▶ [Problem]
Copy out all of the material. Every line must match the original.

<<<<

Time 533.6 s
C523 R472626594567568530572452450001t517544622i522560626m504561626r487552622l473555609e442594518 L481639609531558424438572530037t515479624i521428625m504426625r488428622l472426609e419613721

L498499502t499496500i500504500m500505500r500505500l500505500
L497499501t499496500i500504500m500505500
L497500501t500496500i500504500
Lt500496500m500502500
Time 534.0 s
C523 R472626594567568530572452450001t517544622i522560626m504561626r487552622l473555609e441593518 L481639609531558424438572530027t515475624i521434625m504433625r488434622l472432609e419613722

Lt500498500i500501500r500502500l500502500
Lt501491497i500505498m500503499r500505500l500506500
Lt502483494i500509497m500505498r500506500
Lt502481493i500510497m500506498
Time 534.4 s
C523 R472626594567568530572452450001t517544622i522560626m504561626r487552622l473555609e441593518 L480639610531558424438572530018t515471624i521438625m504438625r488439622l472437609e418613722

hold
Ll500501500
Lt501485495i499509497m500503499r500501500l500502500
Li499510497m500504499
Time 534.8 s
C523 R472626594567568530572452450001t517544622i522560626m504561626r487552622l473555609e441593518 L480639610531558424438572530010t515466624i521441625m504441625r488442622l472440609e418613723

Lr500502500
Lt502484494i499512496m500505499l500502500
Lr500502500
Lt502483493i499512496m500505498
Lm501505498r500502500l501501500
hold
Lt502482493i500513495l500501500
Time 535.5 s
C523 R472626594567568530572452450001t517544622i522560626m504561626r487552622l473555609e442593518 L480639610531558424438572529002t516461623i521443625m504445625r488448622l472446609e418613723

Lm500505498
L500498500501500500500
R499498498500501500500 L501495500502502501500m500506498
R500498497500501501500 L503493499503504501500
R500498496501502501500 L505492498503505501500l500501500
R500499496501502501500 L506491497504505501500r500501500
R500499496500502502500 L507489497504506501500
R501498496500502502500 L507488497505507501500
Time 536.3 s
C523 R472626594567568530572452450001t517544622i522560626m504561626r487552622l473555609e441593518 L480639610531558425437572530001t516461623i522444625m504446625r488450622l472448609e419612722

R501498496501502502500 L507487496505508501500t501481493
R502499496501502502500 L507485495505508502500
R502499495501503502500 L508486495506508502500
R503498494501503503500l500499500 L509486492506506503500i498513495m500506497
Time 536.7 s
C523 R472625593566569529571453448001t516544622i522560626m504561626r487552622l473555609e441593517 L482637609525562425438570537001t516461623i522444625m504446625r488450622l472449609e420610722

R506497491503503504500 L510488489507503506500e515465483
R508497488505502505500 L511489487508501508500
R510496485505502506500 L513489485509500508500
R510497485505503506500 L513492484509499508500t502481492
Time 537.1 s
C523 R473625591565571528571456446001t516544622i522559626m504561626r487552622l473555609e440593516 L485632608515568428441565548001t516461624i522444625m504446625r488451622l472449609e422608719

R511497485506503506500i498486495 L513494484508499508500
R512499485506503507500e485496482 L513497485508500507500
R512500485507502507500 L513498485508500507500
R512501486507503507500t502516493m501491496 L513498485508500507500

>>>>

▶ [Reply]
Time 533.6 s
C523 R472626594567568530572452450001t517544622i522560626m504561626r487552622l473555609e442594518 L481639609531558424438572530037t515479624i521428625m504426625r488428622l472426609e419613721

L498499502t499496500i500504500m500505500r500505500l500505500
L497499501t499496500i500504500m500505500
L497500501t500496500i500504500
Lt500496500m500502500
Time 534.0 s
C523 R472626594567568530572452450001t517544622i522560626m504561626r487552622l473555609e441593518 L481639609531558424438572530027t515475624i521434625m504433625r488434622l472432609e419613722

Lt500498500i500501500r500502500l500502500
Lt501491497i500505498m500503499r500505500l500506500
Lt502483494i500509497m500505498r500506500
Lt502481493i500510497m500506498
Time 534.4 s
C523 R472626594567568530572452450001t517544622i522560626m504561626r487552622l473555609e441593518 L480639610531558424438572530018t515471624i521438625m504438625r488439622l472437609e418613722

hold
Ll500501500
Lt501485495i499509497m500503499r500501500l500502500
Li499510497m500504499
Time 534.8 s
C523 R472626594567568530572452450001t517544622i522560626m504561626r487552622l473555609e441593518 L480639610531558424438572530010t515466624i521441625m504441625r488442622l472440609e418613723

Lr500502500
Lt502484494i499512496m500505499l500502500
Lr500502500
Lt502483493i499512496m500505498
Lm501505498r500502500l501501500
hold
Lt502482493i500513495l500501500
Time 535.5 s
C523 R472626594567568530572452450001t517544622i522560626m504561626r487552622l473555609e442593518 L480639610531558424438572529002t516461623i521443625m504445625r488448622l472446609e418613723

Lm500505498
L500498500501500500500
R499498498500501500500 L501495500502502501500m500506498
R500498497500501501500 L503493499503504501500
R500498496501502501500 L505492498503505501500l500501500
R500499496501502501500 L506491497504505501500r500501500
R500499496500502502500 L507489497504506501500
R501498496500502502500 L507488497505507501500
Time 536.3 s
C523 R472626594567568530572452450001t517544622i522560626m504561626r487552622l473555609e441593518 L480639610531558425437572530001t516461623i522444625m504446625r488450622l472448609e419612722

R501498496501502502500 L507487496505508501500t501481493
R502499496501502502500 L507485495505508502500
R502499495501503502500 L508486495506508502500
R503498494501503503500l500499500 L509486492506506503500i498513495m500506497
Time 536.7 s
C523 R472625593566569529571453448001t516544622i522560626m504561626r487552622l473555609e441593517 L482637609525562425438570537001t516461623i522444625m504446625r488450622l472449609e420610722

R506497491503503504500 L510488489507503506500e515465483
R508497488505502505500 L511489487508501508500
R510496485505502506500 L513489485509500508500
R510497485505503506500 L513492484509499508500t502481492
Time 537.1 s
C523 R473625591565571528571456446001t516544622i522559626m504561626r487552622l473555609e440593516 L485632608515568428441565548001t516461624i522444625m504446625r488451622l472449609e422608719

R511497485506503506500i498486495 L513494484508499508500
R512499485506503507500e485496482 L513497485508500507500
R512500485507502507500 L513498485508500507500
R512501486507503507500t502516493m501491496 L513498485508500507500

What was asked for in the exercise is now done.